As the saying goes: Fool the New York Post, shame on you, but fool The Atlantic, and now you’re famous.
The world’s scariest － or scary awesomest － millennial is a 26-year-old guy named Pablo Reyes who played the best trick of the week on a bunch of grownup children and journalists. We think his name is Pablo Reyes, but at this point the entire thing is open for debate.

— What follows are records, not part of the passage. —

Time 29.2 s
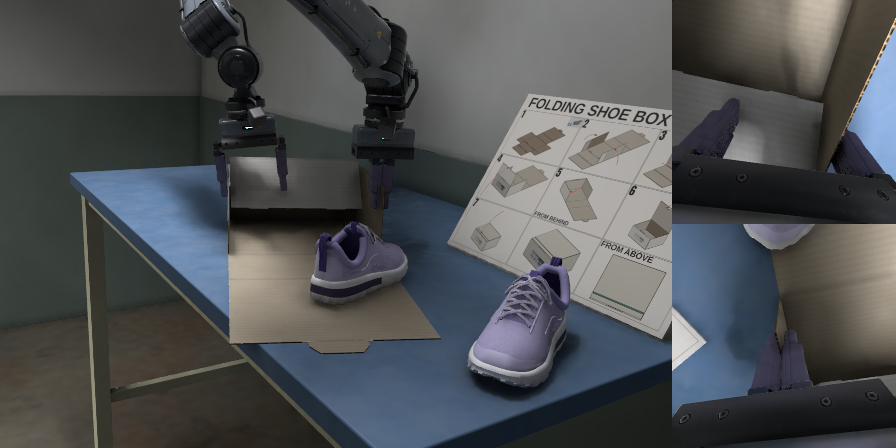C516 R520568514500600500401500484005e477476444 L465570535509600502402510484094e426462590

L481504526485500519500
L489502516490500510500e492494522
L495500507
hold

It all started when some company released some video game for smartphones called Pokemon Go (we’d never heard of it either). Apparently it’s popular everywhere, including San Francisco. Eh, maybe popular isn’t the right word. It seems to be the biggest thing since sliced bread (that’s baby boomer humor). Think popular like the Super Bowl, early American Idol, or the pope. Pope popular. So the game is so popular that apparently people will believe anything having to do with the game.
“Pokemon Go: Major Highway Accident After Man Stops In Middle Of Highway To Catch Pikachu!”
“Pokemon GO: Teen Kills Younger Brother Because He Thought He Deleted His Pokemon”
“ISIS Is Taking Responsibility For “Pokemon Go”s Login Problems; Server Issues”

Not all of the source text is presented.